Si le langage naît dans les roses , emperlé de rosée et auréolé de son immaculée conception, la rhétorique, elle, naît dans les choux et manque rarement une occasion de figurer les belles couleurs verdâtre de son papa.
La rhétorique est une très belle chose qui tourne immanquablement très mal, et le mal arrive presque toujours par les mésusages lexicaux, les détournements simplistes et mensongers du sens des mots, les n’importe-quoi linguistiques. La rhétorique n’est jamais plus mal servie — et donc plus souvent — que lorsqu’elle appelle à la rescousse les néologismes, les mots valises, et les barbarismes prétentieux et fiers de l’être. Toujours créés par les même catégories (politiciens et journalistes sont dans un bâteau, la rhétorique tombe à l’eau : qui lui tape sur la tête avec une rame en premier ?), ces effets de style (sic) sont si vite repris avec joie et bonheur par les universitaires, les chercheurs en sciences humaines, les écrivains que l’on se demande avec effroi quelle est cette angoisse permanente qui semble les habiter, celle de n’avoir jamais eu les bons mots pour le dire, et de découvrir, enfin le Graal de la communication qui leur permettra, enfin, de poser du sens sur des choses qui en avait pourtant déjà auparavant, mais chut, c’est impossible puisqu’on ne savait pas le dire, on n’avait pas la nouvelle rhétorique à la mode. Argh…

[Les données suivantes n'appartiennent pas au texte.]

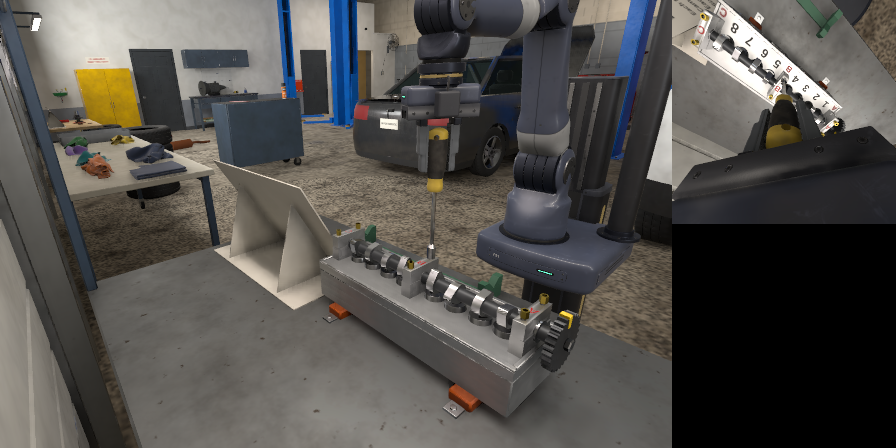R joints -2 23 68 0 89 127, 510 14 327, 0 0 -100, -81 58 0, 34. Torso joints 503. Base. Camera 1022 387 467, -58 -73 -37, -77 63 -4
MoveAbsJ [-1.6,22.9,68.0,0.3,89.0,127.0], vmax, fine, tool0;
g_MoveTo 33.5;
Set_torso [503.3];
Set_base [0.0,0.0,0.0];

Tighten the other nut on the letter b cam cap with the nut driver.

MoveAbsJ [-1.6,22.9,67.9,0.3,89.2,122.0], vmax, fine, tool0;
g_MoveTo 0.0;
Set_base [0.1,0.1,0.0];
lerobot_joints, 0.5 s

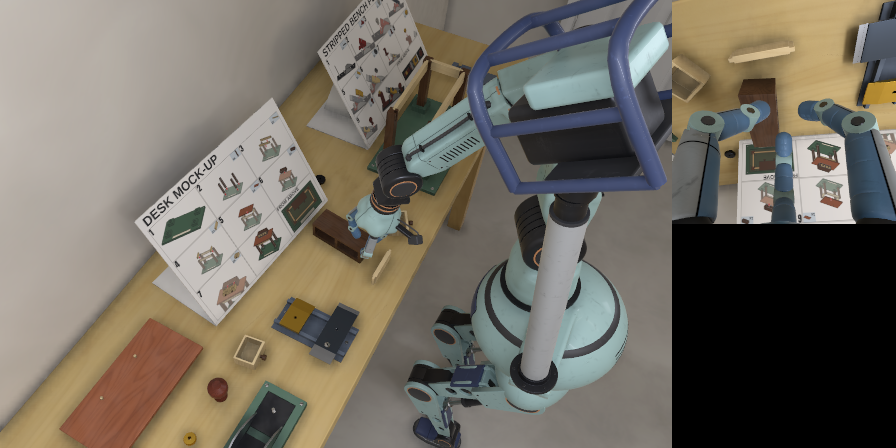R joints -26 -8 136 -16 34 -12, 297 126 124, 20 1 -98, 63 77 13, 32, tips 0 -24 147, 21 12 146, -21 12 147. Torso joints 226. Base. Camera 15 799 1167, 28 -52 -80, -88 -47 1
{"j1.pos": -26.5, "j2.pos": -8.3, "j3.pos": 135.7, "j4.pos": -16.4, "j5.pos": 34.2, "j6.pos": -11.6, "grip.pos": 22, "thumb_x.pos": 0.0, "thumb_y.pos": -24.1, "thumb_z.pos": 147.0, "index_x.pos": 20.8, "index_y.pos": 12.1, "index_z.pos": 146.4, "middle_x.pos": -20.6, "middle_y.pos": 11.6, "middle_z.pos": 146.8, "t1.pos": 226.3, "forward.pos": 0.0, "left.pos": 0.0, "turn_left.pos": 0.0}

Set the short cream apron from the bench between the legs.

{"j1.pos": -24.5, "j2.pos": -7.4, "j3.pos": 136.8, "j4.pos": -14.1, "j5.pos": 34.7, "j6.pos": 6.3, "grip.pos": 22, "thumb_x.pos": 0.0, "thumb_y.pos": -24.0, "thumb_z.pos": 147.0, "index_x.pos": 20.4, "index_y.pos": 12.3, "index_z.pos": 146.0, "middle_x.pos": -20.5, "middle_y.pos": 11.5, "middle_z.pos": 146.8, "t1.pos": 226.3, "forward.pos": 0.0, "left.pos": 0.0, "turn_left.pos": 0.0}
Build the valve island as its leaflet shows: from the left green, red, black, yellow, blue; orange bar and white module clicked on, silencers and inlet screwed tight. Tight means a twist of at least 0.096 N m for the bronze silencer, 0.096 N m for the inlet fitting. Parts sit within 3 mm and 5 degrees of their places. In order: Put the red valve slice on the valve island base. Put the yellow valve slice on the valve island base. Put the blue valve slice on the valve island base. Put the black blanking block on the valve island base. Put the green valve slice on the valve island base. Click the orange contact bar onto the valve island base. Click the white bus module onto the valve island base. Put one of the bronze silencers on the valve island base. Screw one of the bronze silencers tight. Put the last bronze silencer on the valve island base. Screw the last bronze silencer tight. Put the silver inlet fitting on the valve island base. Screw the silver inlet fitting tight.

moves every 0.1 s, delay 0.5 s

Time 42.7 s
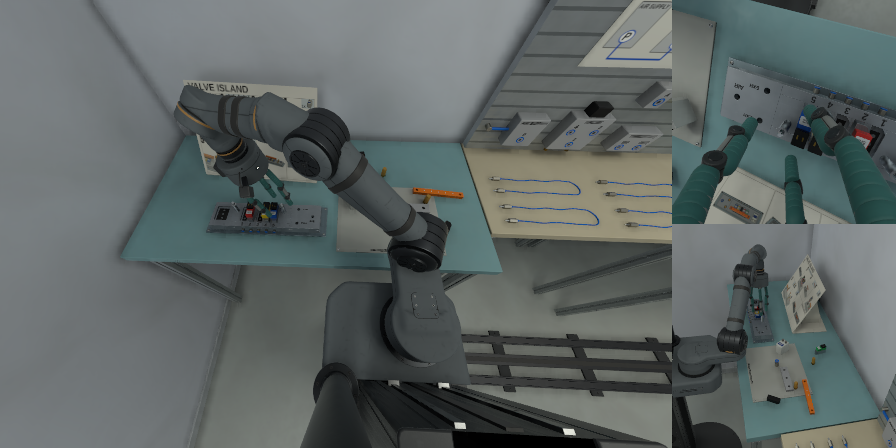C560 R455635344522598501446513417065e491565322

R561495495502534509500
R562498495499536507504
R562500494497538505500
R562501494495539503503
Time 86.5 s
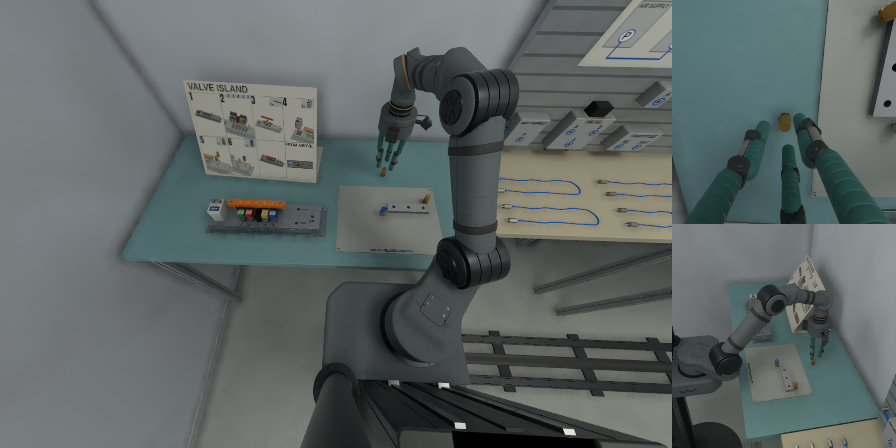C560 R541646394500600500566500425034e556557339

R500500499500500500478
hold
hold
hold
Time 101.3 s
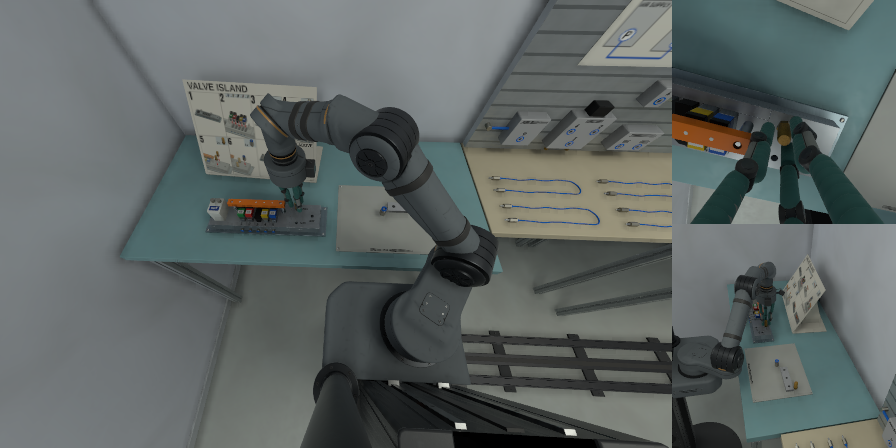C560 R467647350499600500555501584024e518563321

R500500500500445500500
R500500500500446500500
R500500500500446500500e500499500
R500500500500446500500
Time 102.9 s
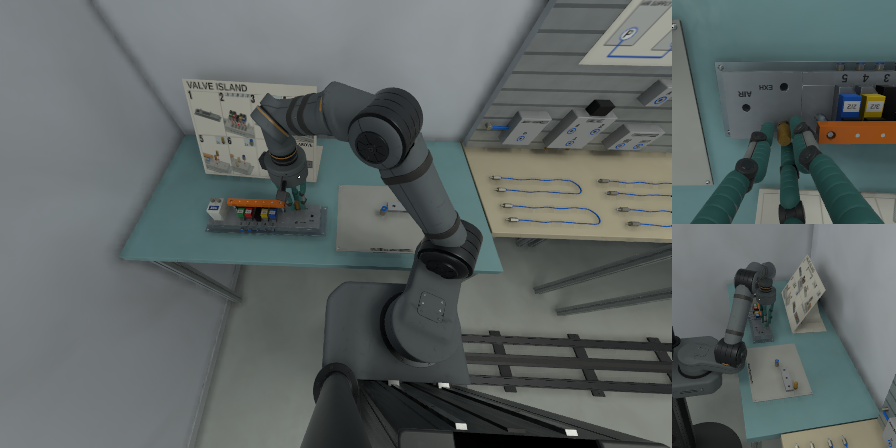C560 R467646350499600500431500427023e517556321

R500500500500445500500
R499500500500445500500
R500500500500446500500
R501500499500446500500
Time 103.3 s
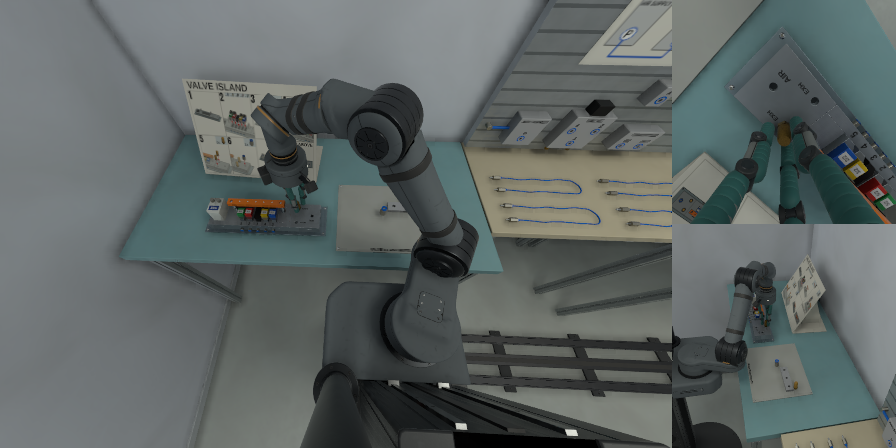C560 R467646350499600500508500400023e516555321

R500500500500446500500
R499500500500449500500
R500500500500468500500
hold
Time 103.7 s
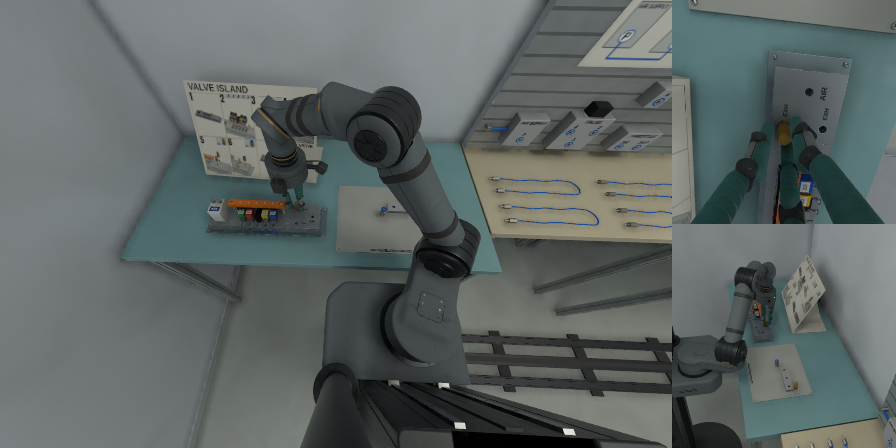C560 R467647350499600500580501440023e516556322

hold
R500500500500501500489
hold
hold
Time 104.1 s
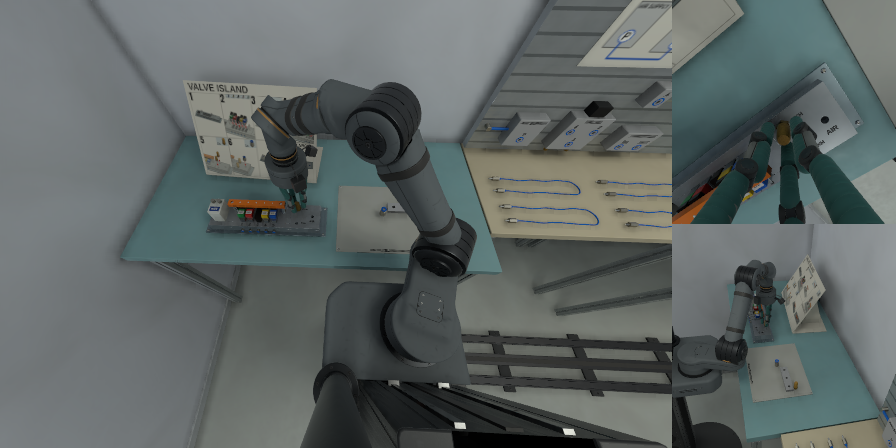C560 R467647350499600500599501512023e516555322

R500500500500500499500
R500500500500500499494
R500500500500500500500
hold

On ne peut plus faire trois petits pas dans un journal, ouvrir sa télé sur un débat « passionnant », lire des argumentaires d’historiens, de sociologues, de politologues sur internet, se détendre dans le parc à 15m de chez moi, sans tomber sur cette merveilleuse trouvaille qui donnera grise mine à n’importe quel grammairien digne de ce titre : le « vivre-ensemble ».

Oh, la jolie photo à l'envers, tout un symbole...
Ah, la substantivation des infinitifs, quelle belle invention, « le boire et le manger », « le parler vrai », « le coucher du roi », un usage purement gratuit d’une formulation grammaticale laide et pataude pour dire autrement des choses qui s’exprimaient déjà très bien, « à boire et à manger », « le discours vrai », « l’alitement du roi ». Une reformulation du discours dans le seul but de déstabiliser l’interlocuteur, de déplacer les lignes de sécurité de la compréhension langagière sous prétexte de nouveauté et d’originalité. Dire autrement pour prétendument dire mieux, pour sortir du lot commun de ceux qui utilise le langage « habituel », clowns tristes de la normalité. Rhétorique de bazar contre rhétorique d’exactitude, la substantivation des infinitifs est une arnaque de l’intellectualisation sous couvert de popularisation. Se faire plus savant que les autres savants en prétendant parler plus proche du « peuple », être plus compréhensible. Le peuple, malheureuseument, est presque toujours la victime de ces déplacements, car il n’a pas forcément vu bouger les lignes intellectuelles sous-jacentes, et des expressions simples peuvent devenir tout à fait absconses de tous ces sens cachés qu’elles charrient, mais qu’elles n’expriment plus, qu’elles ne peuvent plus exprimer, réduites à minima, pelées comme des oignons.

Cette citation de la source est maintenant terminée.